Five gubernatorial candidates agree on most education issues

Five Tennessee gubernatorial candidates had a “cordial hourlong forum” on education Tuesday evening at Belmont University in Nashville, displaying few disagreements and making plenty of promises, reports The Tennessean.

Tennessee gubernatorial candidates talk education during SCORE event at Belmont University in Nashville, Tennessee, January 23, 2018. (Photo credit: Belmont University)

Tennessee gubernatorial candidates talk education during SCORE event at Belmont University in Nashville, Tennessee, January 23, 2018. (Photo credit: Belmont University)

The State Collaborative on Reforming Education (SCORE), Belmont, the USA TODAY NETWORK – Tennessee and the NewsChannel5 Network hosted the forum.

Each candidate favored strengthening standardized tests and increasing trust in teacher evaluations, offering several solutions. While obvious differences were rare, candidates did offer very different positions on two key issues.

On those two matters — expansion of pre-kindergarten programs and granting in-state tuition rates to Tennessee residents who were brought into the United States illegally by their parents — there was a predictable partisan split.

Democrats Karl Dean and Craig Fitzhugh both declared support for both notions while the expanding Tennessee’s pre-kindergarten program statewide while Republicans – Randy Boyd, Beth Harwell and Bill Lee – did not.

All five favored raising teacher pay and strengthening standardized tests (while lamenting problems with the TNReady testing program).
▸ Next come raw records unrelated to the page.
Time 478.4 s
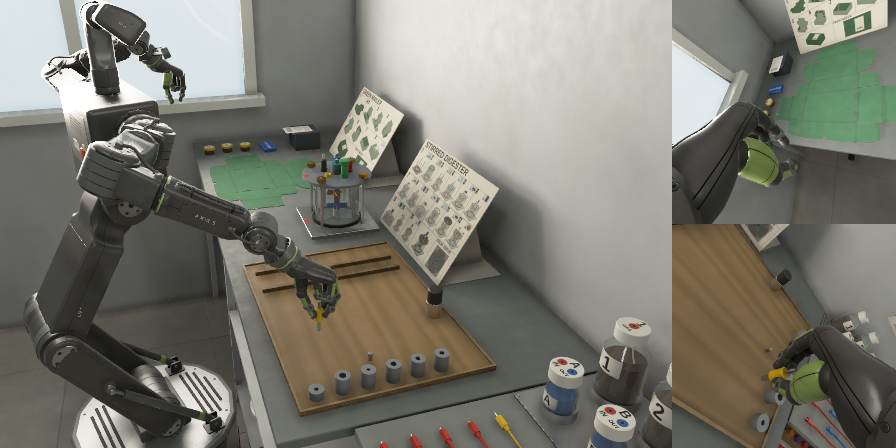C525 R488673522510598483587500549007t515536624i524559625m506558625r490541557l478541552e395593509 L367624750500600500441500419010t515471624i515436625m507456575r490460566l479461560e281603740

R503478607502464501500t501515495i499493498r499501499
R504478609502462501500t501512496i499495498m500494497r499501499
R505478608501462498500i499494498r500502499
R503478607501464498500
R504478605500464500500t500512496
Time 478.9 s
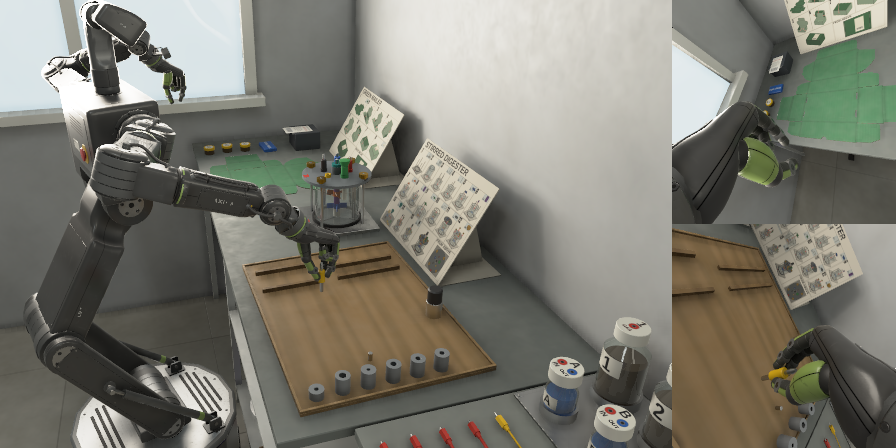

See also, Chalkbeat Tennessee’s listing of debate highlights, including this note:

Since funding and overseeing public education is one of the biggest jobs of state government, the forum’s moderators said it was fair game to ask the candidates about their own family decisions on attending public schools. Dean and Harwell said they went to public schools but sent their children to private schools. Boyd said he went to public school and opted for public and private schools for his two sons. Lee said his children have experienced a mix of homeschooling and public and private education. Fitzhugh was the only candidate who said that he and all of his children are products of public schools, and that his grandchildren attend public schools as well.

Two invited Republican candidates were absent – former state Sen. Mae Beavers, whose mother’s funeral was Tuesday, and U.S. Rep. Diane Black, who said she had a scheduling conflict.